How an insurance brand is winning at social

Two Sundays ago, as Ellen Degeneres snapped her famous selfie and big brands everywhere live-tweeted every last detail of the Academy Awards, New York Life kept its cool. The insurance giant sent just two Oscar-related tweets, and even those had more to do with family than plugging in to specific buzz-worthy moments.

As you might expect from a life insurance brand, New York Life takes a sensible approach to social media. From its perspective, social media is about providing useful and interesting content about big life moments and financial well-being, not real-time silliness. And this approach has paid off. The 169-year-old company has the largest Twitter and Facebook followings in the industry by a long shot.

“We want to make our brand top-of-mind through social for important life events,” said Dipayan Gupta, head of social media marketing and strategy at New York Life. “But it’s not sales driven; it’s a conversation — I think it’s really important to establish a conversation outside of the sales cycle.”

As Gupta explained, New York Life’s social strategy hinges on sharing information that’s actually useful. This entails distributing both New York Life-generated content and content from elsewhere around the Web. This can mean tweeting an ABC News article about changes to the SAT for parents in college-prep mode, or sharing personal-finance tips like a handy “mutual funds 101” guide.

Gupta does this with the help of three others who make up the small social media team. For them, each day starts with scouring the Web for content worth sharing.

“We are people too. We look through the news and look through our favorite publications, and we pick and choose content that is relevant to us and people in general,” explained Gupta. “We don’t necessarily think of them as consumers. And we don’t just talk about ourselves; we are talking about financial responsibility in general.”

Gupta and his team also have meetings every two weeks with people across the company and agency partners to go over social media and content planning. After scheduling content around holidays and events that are important to family life, the social media content calendar remains fairly ad hoc.

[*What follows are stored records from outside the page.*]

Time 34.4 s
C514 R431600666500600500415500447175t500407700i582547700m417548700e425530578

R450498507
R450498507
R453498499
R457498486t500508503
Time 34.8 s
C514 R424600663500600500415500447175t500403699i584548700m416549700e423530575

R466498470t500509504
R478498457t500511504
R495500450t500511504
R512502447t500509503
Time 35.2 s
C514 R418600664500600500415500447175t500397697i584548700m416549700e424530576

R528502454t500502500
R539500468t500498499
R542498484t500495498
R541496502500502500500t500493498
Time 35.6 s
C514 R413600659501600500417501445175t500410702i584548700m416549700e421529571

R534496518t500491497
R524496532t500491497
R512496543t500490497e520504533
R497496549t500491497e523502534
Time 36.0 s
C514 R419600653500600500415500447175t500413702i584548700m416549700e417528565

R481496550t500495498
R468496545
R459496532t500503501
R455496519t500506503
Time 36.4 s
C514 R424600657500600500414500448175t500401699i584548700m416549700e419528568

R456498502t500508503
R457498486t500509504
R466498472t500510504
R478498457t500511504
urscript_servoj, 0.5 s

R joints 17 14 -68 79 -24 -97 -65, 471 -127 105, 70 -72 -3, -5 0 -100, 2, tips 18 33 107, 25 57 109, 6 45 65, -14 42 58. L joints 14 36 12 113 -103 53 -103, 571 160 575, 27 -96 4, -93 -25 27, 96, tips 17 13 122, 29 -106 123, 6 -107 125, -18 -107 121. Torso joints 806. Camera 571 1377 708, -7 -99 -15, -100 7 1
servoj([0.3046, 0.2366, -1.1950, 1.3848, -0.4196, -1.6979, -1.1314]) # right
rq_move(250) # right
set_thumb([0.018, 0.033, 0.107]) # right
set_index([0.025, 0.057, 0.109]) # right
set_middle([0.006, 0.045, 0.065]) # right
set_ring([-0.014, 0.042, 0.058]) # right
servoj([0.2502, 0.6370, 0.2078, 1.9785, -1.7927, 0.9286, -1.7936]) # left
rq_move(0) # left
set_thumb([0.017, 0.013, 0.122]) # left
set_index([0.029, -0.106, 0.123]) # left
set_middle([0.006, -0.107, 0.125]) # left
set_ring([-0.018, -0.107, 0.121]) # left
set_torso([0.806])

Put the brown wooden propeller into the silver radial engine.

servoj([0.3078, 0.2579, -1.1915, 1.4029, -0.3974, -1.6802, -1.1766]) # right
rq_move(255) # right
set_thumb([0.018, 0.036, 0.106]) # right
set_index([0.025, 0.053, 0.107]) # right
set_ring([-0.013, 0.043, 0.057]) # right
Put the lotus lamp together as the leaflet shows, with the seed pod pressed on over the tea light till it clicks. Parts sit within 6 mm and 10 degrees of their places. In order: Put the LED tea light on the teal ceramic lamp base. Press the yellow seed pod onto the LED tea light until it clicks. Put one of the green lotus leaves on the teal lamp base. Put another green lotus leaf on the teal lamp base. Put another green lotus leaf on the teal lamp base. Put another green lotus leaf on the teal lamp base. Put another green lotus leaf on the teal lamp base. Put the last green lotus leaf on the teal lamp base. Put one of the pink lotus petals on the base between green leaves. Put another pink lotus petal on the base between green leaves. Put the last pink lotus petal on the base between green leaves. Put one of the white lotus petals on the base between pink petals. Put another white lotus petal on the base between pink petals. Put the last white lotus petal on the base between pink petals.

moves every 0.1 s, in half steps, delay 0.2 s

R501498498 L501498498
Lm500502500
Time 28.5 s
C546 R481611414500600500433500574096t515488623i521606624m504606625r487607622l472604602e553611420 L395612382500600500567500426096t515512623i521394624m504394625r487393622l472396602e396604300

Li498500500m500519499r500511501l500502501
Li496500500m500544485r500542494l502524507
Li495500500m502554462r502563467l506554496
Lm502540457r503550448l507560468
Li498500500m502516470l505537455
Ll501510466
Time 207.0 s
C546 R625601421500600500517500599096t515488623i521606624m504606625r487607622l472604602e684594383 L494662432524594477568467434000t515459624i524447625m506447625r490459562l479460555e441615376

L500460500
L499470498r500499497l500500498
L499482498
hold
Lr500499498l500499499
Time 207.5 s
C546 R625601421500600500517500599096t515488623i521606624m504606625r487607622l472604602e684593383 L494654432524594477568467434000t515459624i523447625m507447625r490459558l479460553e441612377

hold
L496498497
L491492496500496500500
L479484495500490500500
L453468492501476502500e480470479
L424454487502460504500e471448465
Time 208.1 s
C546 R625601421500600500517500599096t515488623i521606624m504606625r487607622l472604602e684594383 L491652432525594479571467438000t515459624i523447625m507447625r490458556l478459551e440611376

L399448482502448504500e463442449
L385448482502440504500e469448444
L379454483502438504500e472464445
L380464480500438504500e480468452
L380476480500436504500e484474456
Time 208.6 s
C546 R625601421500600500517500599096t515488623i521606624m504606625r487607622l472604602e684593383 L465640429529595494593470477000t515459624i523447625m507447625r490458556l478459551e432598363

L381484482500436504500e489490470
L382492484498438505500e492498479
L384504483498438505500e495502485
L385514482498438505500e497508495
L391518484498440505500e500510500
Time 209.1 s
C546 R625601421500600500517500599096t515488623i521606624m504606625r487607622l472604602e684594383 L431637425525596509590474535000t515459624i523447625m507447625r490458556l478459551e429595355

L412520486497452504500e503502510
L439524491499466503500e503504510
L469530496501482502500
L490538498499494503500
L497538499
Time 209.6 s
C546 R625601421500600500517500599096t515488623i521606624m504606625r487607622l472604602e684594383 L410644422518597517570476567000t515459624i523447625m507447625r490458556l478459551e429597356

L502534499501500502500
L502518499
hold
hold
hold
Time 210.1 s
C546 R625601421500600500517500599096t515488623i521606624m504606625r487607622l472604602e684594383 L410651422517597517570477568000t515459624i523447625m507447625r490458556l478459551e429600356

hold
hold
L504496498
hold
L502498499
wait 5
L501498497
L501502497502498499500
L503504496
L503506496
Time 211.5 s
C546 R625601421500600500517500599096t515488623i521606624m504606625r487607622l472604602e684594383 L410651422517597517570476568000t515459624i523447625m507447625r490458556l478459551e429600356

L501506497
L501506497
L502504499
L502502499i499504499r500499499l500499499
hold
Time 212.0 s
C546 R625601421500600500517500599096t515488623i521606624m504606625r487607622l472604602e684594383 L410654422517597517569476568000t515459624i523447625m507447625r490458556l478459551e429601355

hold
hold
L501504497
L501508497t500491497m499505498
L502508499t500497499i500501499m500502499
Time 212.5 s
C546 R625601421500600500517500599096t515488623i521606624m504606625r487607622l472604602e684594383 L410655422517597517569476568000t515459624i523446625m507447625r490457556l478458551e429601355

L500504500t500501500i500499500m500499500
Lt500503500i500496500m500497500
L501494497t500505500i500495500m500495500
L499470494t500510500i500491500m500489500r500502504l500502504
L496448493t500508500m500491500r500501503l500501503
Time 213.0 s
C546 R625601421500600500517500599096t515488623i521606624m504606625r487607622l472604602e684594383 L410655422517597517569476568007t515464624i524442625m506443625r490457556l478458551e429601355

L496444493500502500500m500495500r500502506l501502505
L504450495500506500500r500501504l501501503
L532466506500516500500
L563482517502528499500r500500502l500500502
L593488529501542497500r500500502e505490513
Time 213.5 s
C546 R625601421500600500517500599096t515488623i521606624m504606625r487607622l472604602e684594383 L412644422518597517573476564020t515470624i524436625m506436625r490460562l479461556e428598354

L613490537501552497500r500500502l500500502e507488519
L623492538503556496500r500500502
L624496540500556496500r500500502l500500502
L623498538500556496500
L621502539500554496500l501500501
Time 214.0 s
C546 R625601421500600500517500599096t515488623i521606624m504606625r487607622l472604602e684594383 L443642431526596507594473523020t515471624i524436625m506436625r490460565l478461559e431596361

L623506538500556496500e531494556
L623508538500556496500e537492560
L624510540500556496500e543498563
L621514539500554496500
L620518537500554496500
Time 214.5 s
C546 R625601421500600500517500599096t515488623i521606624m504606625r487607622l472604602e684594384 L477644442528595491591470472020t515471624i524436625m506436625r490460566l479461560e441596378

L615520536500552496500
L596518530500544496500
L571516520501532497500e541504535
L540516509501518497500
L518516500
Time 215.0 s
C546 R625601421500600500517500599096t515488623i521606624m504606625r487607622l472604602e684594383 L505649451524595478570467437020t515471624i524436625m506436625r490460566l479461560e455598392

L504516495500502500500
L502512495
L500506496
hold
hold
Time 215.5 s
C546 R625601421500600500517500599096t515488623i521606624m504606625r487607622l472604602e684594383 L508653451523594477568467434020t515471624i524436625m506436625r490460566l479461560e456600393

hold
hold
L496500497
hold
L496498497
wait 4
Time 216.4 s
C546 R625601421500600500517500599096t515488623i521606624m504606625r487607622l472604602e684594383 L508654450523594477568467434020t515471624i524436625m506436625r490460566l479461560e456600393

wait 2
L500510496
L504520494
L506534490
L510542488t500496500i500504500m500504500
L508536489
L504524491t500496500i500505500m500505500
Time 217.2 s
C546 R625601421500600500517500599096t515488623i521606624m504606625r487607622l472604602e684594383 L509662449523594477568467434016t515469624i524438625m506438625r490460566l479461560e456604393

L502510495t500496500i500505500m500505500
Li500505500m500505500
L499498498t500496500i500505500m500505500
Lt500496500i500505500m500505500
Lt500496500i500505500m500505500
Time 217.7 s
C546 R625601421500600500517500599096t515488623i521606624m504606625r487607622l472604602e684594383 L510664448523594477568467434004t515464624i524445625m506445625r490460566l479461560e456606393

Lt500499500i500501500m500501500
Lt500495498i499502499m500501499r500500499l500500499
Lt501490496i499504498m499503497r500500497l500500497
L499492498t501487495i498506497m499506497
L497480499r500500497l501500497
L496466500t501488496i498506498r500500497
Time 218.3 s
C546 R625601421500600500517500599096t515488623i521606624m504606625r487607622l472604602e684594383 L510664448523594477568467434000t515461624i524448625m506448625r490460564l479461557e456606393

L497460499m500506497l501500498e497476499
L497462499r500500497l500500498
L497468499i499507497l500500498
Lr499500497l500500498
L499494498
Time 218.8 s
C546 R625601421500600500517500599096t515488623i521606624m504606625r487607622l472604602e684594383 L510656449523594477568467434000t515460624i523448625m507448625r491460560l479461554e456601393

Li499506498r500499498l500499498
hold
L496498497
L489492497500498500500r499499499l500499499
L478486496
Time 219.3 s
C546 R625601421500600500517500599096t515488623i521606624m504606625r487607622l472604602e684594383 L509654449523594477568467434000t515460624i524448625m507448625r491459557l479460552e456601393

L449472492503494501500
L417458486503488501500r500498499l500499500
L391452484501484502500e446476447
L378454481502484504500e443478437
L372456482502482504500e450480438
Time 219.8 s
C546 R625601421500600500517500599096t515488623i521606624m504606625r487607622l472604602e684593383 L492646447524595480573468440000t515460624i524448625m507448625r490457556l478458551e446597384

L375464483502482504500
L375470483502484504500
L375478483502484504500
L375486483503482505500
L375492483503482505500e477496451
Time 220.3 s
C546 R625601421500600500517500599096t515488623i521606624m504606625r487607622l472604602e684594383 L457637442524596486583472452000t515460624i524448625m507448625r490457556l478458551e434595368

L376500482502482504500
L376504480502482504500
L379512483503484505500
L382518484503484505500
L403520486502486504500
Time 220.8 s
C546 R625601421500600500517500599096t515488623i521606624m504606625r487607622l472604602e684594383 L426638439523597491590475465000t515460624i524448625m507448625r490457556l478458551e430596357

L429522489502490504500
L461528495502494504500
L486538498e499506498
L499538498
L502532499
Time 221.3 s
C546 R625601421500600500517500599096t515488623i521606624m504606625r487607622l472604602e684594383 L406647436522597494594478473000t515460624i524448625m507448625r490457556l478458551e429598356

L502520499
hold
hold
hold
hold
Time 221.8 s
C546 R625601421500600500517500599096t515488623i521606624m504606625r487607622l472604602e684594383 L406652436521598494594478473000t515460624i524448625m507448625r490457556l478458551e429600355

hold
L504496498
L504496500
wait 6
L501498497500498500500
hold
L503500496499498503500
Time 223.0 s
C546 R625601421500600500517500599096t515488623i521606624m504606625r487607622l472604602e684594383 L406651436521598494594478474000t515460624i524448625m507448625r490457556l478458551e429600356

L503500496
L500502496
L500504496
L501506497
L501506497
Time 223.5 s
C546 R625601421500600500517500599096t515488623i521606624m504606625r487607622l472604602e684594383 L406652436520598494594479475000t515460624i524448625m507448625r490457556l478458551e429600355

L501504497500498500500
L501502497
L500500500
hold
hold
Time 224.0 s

“We set up the framework and fill in the blanks as we go depending on what’s happening,” said Gupta. But that doesn’t mean trying to plug life insurance pitches into tweets about the Grammys or National Pie Day. “We aren’t a consumer goods brand; we aren’t trying to market presents and shirts and sneakers.”

What New York Life does do is foster conversations about family and the future. This is not only a way for the insurance brand to make itself relevant to people when they are making important life decisions — like having children or taking care of elderly parents — but it also helps New York Life learn more about what its consumers need.

“We want to be in the room when people are talking about their hopes and dreams and what they want for their children and grandchildren so we can anticipate what they need and provide solutions,” said Gupta. “How we get there is through social media. That’s a great touchpoint; it’s how we do our homework.”

For example, New York Life uses its #KeepGoodGoing campaign as a way to share touching branded content about consumers’ personal stories — like this video of a grandfather’s life lessons — and to encourage people tell their own stories and share what they want for their families. New York Life uses the hashtag on both Facebook and Twitter to ask people about things like what advice they have for future generations or what makes small-business owners excited to go to work everyday.

While Gupta says he doesn’t see social just as a numbers game, he and his team have managed to steadily increase New York Life’s social media following over the past few years. New York Life first started testing out the social media waters in 2009 and really got serious about it in 2010, focusing on Facebook, Twitter, LinkedIn and YouTube. Today, New York life has the most Twitter followers (more than 100,000) and the most fans on Facebook (more than 500,000) of all life insurance brands. For comparison, Allstate has just over 44,000 Twitter followers and 400,000 Facebook fans.

“Social isn’t just an advertising vehicle,” said Gupta. “It’s a way to be part of a broader conversation.”